The more time you spend in the company of positive people, the less time you will have for the pessimists. If you’re smart, you will realize not everyone deserves your friendship, time, or energy. Only those who are loyal, are supportive, and bring out the best in you are worthy. Of course, in order to be in a healthy relationship, you must also be these things for your friends, as well.
Positivity also feeds more positivity! Negative people love when others commiserate with them, and they tend to avoid those who are always happy and feeling gratitude. The more optimistic you become, the more the haters will fall by the wayside naturally. Once again, you can’t control other people, but you are in control of yourself. Making changes in your personal life will often result in eliminating the negative people you had been trying so hard to change or avoid.
Negative people can drain our energy and keep us from moving forward, so it’s very important that we surround ourselves with positive friends. How do we know which are right for us? Positive people come in all shapes and sizes, and just because they have different values or hobbies doesn’t mean you can’t learn from them! In fact, if you always spend time with people that are too much like you, you will never grow! The following are some core characteristics you should look for when choosing whom to spend your quality time with.

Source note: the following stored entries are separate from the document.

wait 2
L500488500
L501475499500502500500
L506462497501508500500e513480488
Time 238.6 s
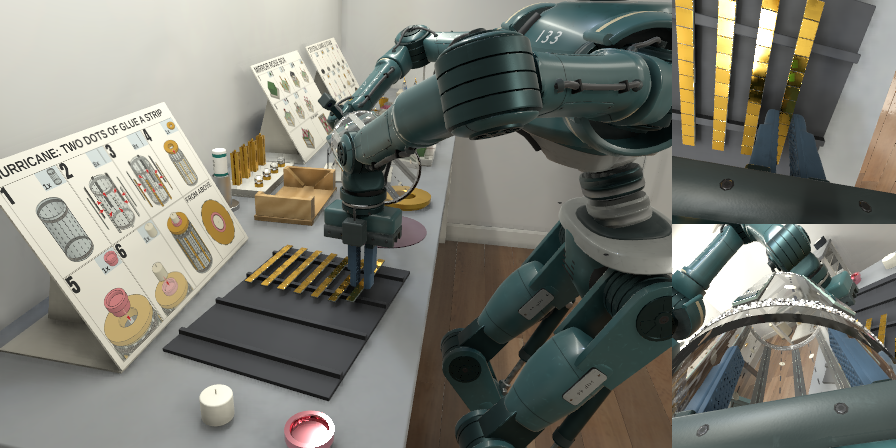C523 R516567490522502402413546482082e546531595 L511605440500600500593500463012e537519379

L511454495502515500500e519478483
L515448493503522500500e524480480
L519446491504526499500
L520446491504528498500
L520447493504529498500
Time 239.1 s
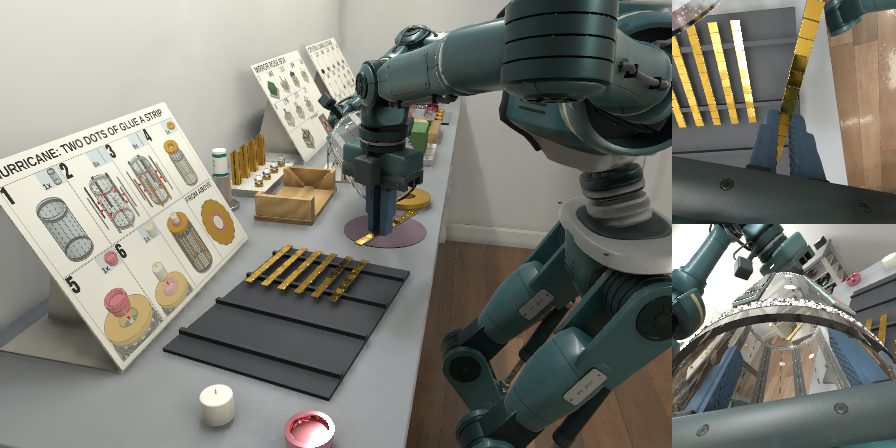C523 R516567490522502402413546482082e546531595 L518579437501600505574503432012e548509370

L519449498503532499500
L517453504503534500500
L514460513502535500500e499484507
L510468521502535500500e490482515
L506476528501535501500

Friends that are constantly evolving and have the drive to succeed will encourage you to do the same. If unmotivated people were your only support system, how could they inspire you to keep going when you don’t succeed? You could quickly become discouraged and lose sight of your goals. The friends you want in your life are those who will listen to your woes and challenge you to keep going because they are doing the same. This type of friend is also good at celebrating each of your successes without jealousy.

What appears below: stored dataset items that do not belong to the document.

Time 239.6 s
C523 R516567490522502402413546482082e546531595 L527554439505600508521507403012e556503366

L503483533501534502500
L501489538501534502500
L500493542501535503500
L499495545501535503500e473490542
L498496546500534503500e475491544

Most of the time we are drawn to people that are similar to ourselves. If you think about your friend group now, you may find that you all have similar values, humor, income, etc. There’s nothing wrong with this, as long as you are still able to encourage each other. But it’s also smart to spend time with people that are more successful, specifically in areas you want to grow into. Seeing a different way of life will broaden your perspective and give you new goals. This is also one of the quickest ways you can advance, as a more successful friend can serve as a mentor.

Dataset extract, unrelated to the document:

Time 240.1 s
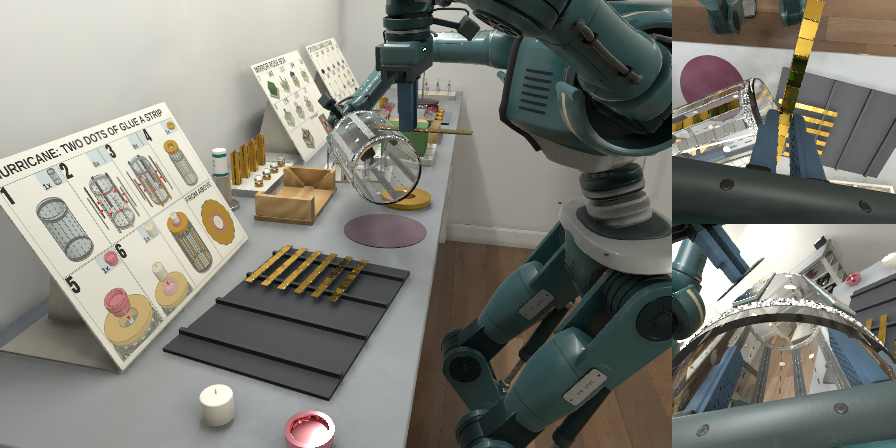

Perhaps the most important thing to remember in all of your relationships is that they are two-sided. If you want true friends, you have to be a true friend yourself. You have to engage, motivate, and support your friends, too. Trust and respect are vital on both sides for a positive relationship.
Friends can have a huge impact on your life, and you need to be smart about who you choose to be in your inner circle. Are they supportive and motivating, or do they complain and bring you down? Can you trust them, or are they jealous? As you think about who is in your life now, ask yourself if they will help you or stand in your way. Then use these tips to help surround yourself with true friends.